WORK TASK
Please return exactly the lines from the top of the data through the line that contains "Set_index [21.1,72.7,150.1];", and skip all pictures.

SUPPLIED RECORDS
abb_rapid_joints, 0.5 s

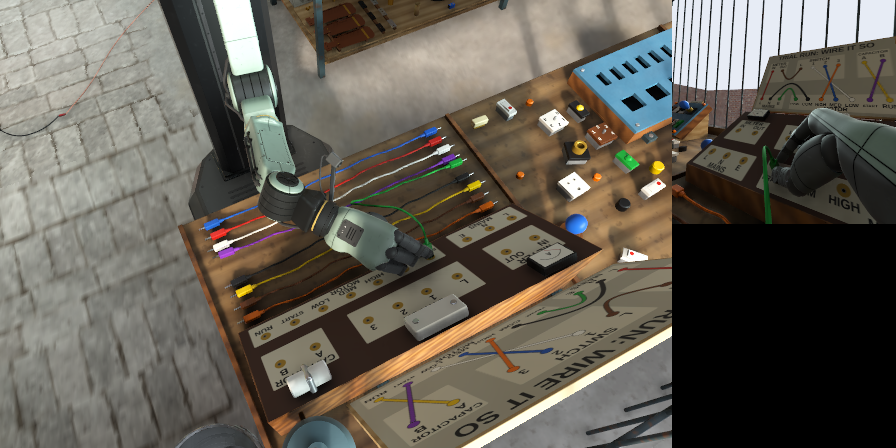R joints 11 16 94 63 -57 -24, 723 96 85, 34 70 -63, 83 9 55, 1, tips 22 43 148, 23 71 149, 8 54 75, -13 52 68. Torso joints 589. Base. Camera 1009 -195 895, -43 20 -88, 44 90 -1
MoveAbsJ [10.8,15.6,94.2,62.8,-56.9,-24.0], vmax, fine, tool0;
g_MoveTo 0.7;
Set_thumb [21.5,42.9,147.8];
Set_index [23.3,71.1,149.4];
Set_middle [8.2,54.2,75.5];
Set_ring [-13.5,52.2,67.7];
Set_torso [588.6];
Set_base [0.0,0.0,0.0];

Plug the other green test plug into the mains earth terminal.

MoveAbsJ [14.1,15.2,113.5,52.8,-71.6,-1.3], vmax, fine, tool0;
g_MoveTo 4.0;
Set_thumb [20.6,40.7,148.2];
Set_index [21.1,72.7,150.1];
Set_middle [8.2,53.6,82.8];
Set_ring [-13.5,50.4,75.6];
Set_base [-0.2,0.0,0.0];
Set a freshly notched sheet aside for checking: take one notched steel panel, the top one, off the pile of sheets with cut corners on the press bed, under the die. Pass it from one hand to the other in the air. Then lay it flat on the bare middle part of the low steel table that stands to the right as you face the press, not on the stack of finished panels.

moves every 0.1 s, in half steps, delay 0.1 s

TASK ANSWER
abb_rapid_joints, 0.5 s

R joints 11 16 94 63 -57 -24, 723 96 85, 34 70 -63, 83 9 55, 1, tips 22 43 148, 23 71 149, 8 54 75, -13 52 68. Torso joints 589. Base. Camera 1009 -195 895, -43 20 -88, 44 90 -1
MoveAbsJ [10.8,15.6,94.2,62.8,-56.9,-24.0], vmax, fine, tool0;
g_MoveTo 0.7;
Set_thumb [21.5,42.9,147.8];
Set_index [23.3,71.1,149.4];
Set_middle [8.2,54.2,75.5];
Set_ring [-13.5,52.2,67.7];
Set_torso [588.6];
Set_base [0.0,0.0,0.0];

Plug the other green test plug into the mains earth terminal.

MoveAbsJ [14.1,15.2,113.5,52.8,-71.6,-1.3], vmax, fine, tool0;
g_MoveTo 4.0;
Set_thumb [20.6,40.7,148.2];
Set_index [21.1,72.7,150.1];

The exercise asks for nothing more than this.